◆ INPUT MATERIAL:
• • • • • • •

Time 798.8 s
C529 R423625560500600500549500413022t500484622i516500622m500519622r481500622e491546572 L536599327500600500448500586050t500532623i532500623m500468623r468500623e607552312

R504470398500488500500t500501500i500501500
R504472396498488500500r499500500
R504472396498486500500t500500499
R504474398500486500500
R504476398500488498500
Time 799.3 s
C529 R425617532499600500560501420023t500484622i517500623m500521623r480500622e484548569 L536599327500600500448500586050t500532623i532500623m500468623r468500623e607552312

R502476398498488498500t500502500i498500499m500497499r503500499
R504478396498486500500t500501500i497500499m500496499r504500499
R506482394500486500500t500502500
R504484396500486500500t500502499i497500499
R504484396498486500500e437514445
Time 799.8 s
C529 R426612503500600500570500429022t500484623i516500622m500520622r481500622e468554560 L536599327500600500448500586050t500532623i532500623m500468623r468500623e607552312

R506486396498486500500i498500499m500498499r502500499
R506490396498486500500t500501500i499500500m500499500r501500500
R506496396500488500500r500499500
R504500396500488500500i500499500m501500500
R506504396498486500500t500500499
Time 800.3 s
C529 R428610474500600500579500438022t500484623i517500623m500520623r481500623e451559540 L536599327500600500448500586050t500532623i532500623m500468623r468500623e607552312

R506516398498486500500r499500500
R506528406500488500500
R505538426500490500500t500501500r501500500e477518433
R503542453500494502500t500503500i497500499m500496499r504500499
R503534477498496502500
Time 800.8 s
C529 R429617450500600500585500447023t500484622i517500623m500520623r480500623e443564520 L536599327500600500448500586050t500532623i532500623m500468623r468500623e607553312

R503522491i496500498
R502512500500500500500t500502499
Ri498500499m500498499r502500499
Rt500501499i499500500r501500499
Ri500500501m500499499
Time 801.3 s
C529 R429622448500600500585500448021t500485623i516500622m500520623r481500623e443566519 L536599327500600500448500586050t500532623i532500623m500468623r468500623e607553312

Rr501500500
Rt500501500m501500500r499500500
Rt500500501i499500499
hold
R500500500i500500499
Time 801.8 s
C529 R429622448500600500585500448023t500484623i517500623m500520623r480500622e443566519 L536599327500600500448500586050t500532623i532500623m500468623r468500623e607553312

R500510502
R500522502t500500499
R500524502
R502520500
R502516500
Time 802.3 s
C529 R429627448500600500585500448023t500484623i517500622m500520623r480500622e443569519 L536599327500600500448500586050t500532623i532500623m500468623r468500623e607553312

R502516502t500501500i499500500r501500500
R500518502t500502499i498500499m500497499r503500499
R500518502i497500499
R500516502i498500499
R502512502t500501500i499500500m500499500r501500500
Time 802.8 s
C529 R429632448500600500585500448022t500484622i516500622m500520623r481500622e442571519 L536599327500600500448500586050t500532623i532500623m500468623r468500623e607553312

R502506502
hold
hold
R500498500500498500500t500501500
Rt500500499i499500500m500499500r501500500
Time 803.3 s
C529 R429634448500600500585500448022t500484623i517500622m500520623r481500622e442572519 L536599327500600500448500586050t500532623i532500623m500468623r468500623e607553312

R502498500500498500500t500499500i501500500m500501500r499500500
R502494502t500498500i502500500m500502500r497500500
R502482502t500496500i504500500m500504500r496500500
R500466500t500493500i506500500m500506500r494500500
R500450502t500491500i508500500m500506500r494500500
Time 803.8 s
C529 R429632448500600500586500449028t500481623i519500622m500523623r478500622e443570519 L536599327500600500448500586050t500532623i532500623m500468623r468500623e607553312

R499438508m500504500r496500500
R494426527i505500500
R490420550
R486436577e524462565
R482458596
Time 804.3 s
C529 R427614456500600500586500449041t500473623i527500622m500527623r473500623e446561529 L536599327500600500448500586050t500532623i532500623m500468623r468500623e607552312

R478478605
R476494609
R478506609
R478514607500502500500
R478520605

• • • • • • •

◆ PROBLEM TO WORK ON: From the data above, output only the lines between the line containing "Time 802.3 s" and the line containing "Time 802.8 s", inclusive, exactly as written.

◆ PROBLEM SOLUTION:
Time 802.3 s
C529 R429627448500600500585500448023t500484623i517500622m500520623r480500622e443569519 L536599327500600500448500586050t500532623i532500623m500468623r468500623e607553312

R502516502t500501500i499500500r501500500
R500518502t500502499i498500499m500497499r503500499
R500518502i497500499
R500516502i498500499
R502512502t500501500i499500500m500499500r501500500
Time 802.8 s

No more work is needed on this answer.